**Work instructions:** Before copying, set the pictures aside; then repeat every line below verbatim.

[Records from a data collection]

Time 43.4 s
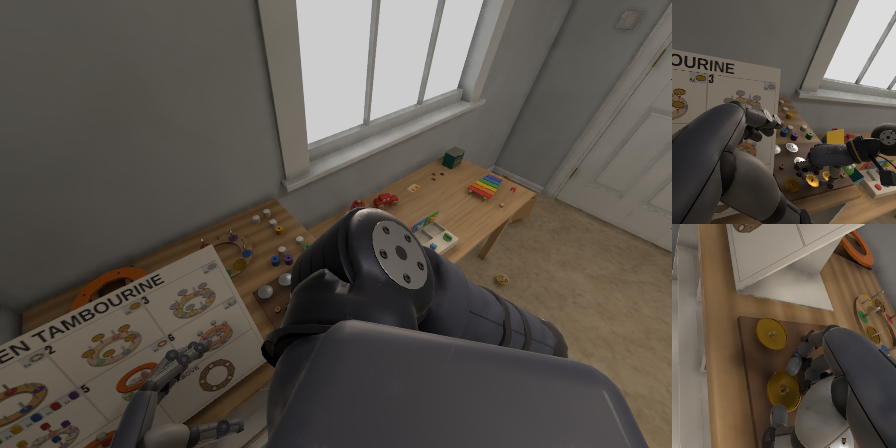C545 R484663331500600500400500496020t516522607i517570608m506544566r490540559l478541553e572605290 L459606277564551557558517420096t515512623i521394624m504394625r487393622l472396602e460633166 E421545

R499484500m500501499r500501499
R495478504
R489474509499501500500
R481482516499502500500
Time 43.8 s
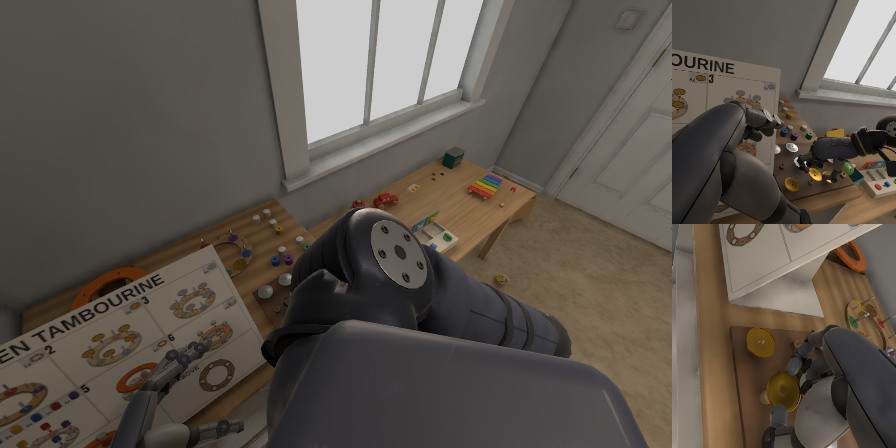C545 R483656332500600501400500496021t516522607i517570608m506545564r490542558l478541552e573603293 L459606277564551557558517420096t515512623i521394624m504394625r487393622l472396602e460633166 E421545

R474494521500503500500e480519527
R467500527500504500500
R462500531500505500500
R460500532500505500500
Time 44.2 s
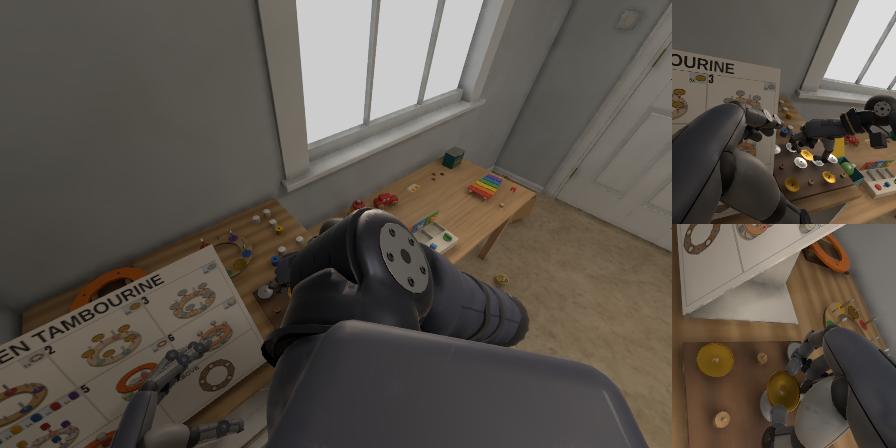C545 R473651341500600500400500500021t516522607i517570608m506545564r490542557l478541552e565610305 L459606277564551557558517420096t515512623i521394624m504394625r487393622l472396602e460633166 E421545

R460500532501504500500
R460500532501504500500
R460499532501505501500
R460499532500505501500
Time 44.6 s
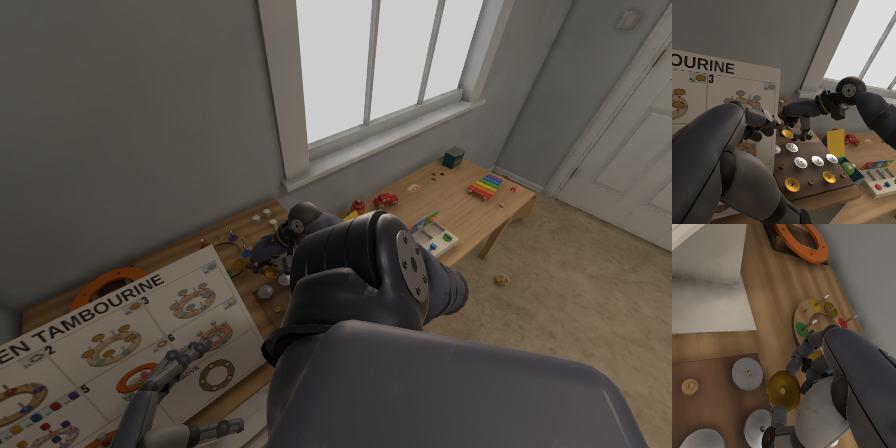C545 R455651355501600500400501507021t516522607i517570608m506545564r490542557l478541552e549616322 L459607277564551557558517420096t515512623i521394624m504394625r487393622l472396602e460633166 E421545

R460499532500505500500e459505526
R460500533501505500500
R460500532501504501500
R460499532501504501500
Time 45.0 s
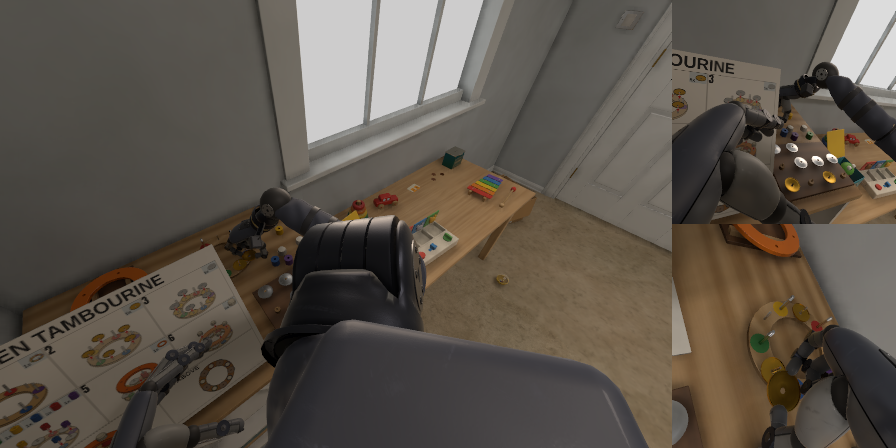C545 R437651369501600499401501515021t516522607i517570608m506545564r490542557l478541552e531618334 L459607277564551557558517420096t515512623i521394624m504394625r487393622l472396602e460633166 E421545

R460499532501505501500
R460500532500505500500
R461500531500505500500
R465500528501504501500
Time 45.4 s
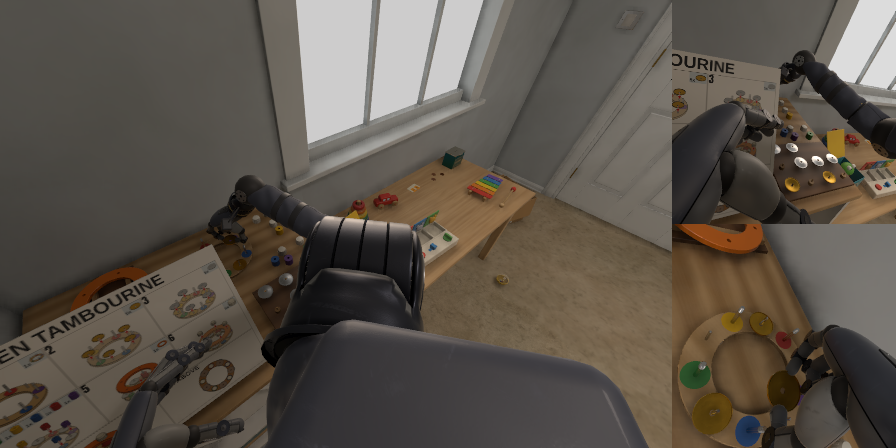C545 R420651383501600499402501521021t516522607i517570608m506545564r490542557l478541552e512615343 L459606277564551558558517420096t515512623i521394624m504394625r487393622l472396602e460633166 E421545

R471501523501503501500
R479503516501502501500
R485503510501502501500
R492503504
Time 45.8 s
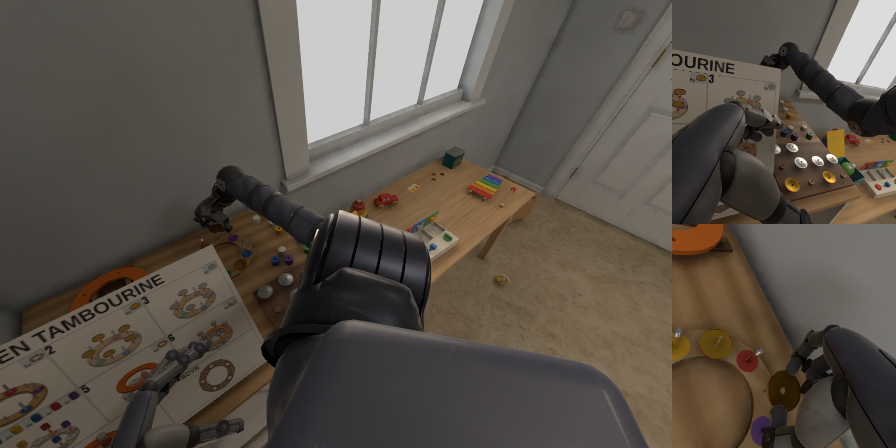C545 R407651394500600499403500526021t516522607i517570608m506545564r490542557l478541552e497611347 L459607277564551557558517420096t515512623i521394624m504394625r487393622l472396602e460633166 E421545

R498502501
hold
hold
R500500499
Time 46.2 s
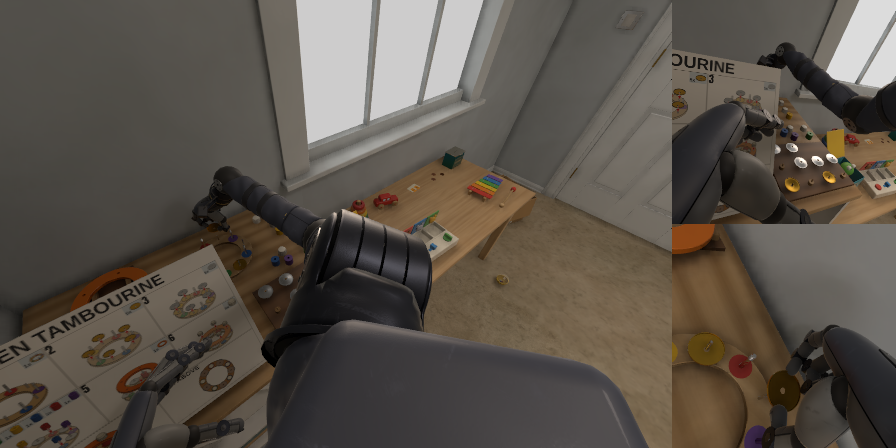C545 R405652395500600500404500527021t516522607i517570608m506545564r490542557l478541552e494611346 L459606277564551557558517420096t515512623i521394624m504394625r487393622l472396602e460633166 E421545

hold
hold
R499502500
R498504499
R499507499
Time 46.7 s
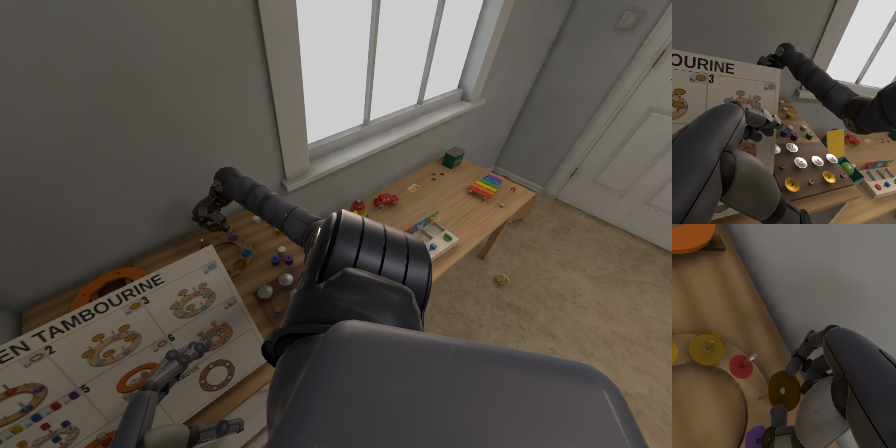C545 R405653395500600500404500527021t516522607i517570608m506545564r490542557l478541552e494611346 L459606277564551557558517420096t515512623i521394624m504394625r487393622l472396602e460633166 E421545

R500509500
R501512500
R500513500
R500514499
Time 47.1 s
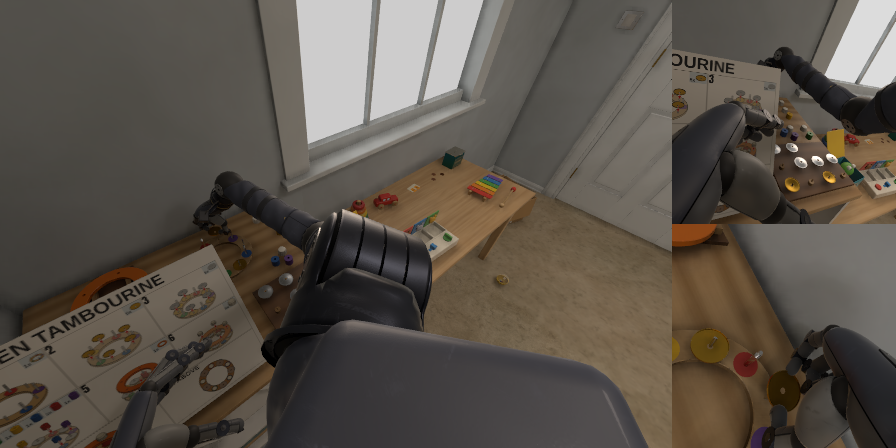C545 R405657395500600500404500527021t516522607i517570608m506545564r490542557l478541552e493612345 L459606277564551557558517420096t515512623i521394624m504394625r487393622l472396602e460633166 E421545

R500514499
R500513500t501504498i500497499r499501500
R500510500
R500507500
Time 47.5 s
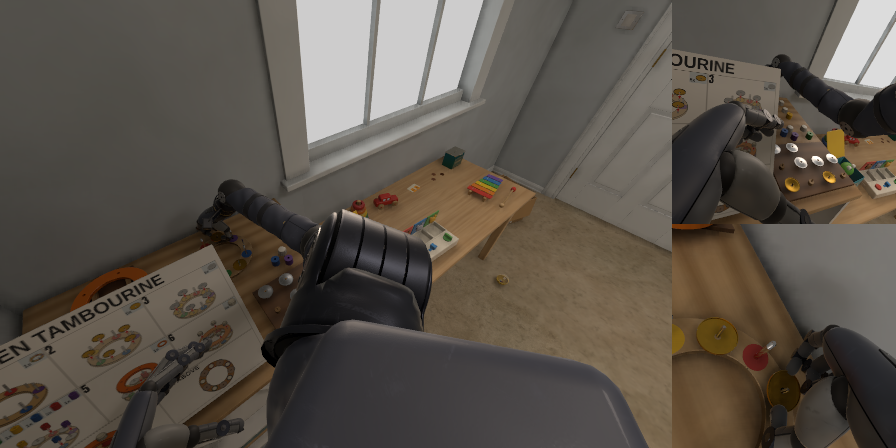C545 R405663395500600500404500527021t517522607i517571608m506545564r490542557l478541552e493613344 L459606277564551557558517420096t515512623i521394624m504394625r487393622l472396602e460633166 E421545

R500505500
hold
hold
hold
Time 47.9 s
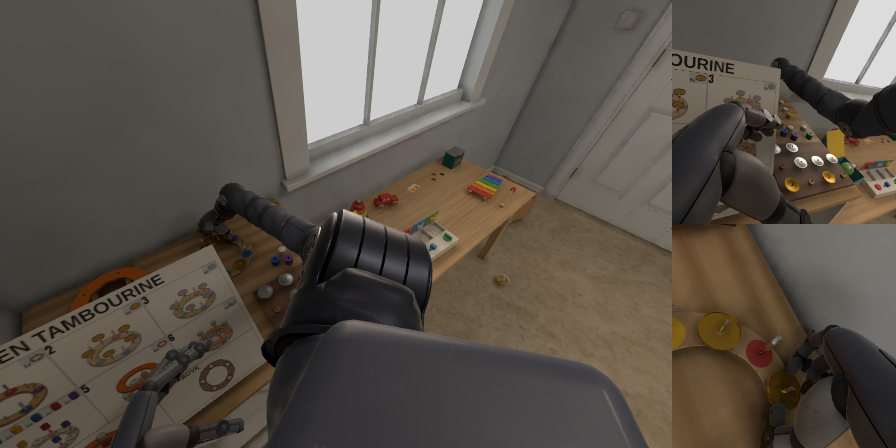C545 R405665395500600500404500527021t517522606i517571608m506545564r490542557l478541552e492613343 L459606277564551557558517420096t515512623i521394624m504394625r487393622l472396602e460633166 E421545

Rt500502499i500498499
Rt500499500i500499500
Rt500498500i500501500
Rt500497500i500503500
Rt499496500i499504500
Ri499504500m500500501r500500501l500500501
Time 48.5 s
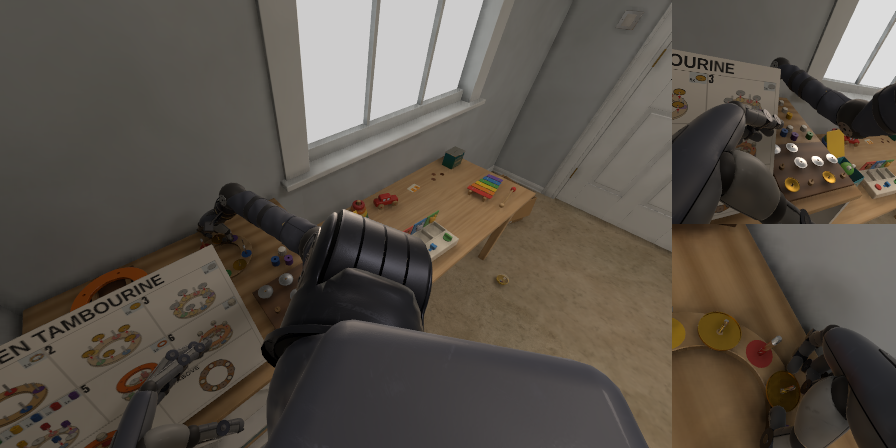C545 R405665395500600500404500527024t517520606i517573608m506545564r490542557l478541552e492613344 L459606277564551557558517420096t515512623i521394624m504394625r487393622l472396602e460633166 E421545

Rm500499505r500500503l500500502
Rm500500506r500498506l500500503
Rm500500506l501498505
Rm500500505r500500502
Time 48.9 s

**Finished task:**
Time 43.4 s
C545 R484663331500600500400500496020t516522607i517570608m506544566r490540559l478541553e572605290 L459606277564551557558517420096t515512623i521394624m504394625r487393622l472396602e460633166 E421545

R499484500m500501499r500501499
R495478504
R489474509499501500500
R481482516499502500500
Time 43.8 s
C545 R483656332500600501400500496021t516522607i517570608m506545564r490542558l478541552e573603293 L459606277564551557558517420096t515512623i521394624m504394625r487393622l472396602e460633166 E421545

R474494521500503500500e480519527
R467500527500504500500
R462500531500505500500
R460500532500505500500
Time 44.2 s
C545 R473651341500600500400500500021t516522607i517570608m506545564r490542557l478541552e565610305 L459606277564551557558517420096t515512623i521394624m504394625r487393622l472396602e460633166 E421545

R460500532501504500500
R460500532501504500500
R460499532501505501500
R460499532500505501500
Time 44.6 s
C545 R455651355501600500400501507021t516522607i517570608m506545564r490542557l478541552e549616322 L459607277564551557558517420096t515512623i521394624m504394625r487393622l472396602e460633166 E421545

R460499532500505500500e459505526
R460500533501505500500
R460500532501504501500
R460499532501504501500
Time 45.0 s
C545 R437651369501600499401501515021t516522607i517570608m506545564r490542557l478541552e531618334 L459607277564551557558517420096t515512623i521394624m504394625r487393622l472396602e460633166 E421545

R460499532501505501500
R460500532500505500500
R461500531500505500500
R465500528501504501500
Time 45.4 s
C545 R420651383501600499402501521021t516522607i517570608m506545564r490542557l478541552e512615343 L459606277564551558558517420096t515512623i521394624m504394625r487393622l472396602e460633166 E421545

R471501523501503501500
R479503516501502501500
R485503510501502501500
R492503504
Time 45.8 s
C545 R407651394500600499403500526021t516522607i517570608m506545564r490542557l478541552e497611347 L459607277564551557558517420096t515512623i521394624m504394625r487393622l472396602e460633166 E421545

R498502501
hold
hold
R500500499
Time 46.2 s
C545 R405652395500600500404500527021t516522607i517570608m506545564r490542557l478541552e494611346 L459606277564551557558517420096t515512623i521394624m504394625r487393622l472396602e460633166 E421545

hold
hold
R499502500
R498504499
R499507499
Time 46.7 s
C545 R405653395500600500404500527021t516522607i517570608m506545564r490542557l478541552e494611346 L459606277564551557558517420096t515512623i521394624m504394625r487393622l472396602e460633166 E421545

R500509500
R501512500
R500513500
R500514499
Time 47.1 s
C545 R405657395500600500404500527021t516522607i517570608m506545564r490542557l478541552e493612345 L459606277564551557558517420096t515512623i521394624m504394625r487393622l472396602e460633166 E421545

R500514499
R500513500t501504498i500497499r499501500
R500510500
R500507500
Time 47.5 s
C545 R405663395500600500404500527021t517522607i517571608m506545564r490542557l478541552e493613344 L459606277564551557558517420096t515512623i521394624m504394625r487393622l472396602e460633166 E421545

R500505500
hold
hold
hold
Time 47.9 s
C545 R405665395500600500404500527021t517522606i517571608m506545564r490542557l478541552e492613343 L459606277564551557558517420096t515512623i521394624m504394625r487393622l472396602e460633166 E421545

Rt500502499i500498499
Rt500499500i500499500
Rt500498500i500501500
Rt500497500i500503500
Rt499496500i499504500
Ri499504500m500500501r500500501l500500501
Time 48.5 s
C545 R405665395500600500404500527024t517520606i517573608m506545564r490542557l478541552e492613344 L459606277564551557558517420096t515512623i521394624m504394625r487393622l472396602e460633166 E421545

Rm500499505r500500503l500500502
Rm500500506r500498506l500500503
Rm500500506l501498505
Rm500500505r500500502
Time 48.9 s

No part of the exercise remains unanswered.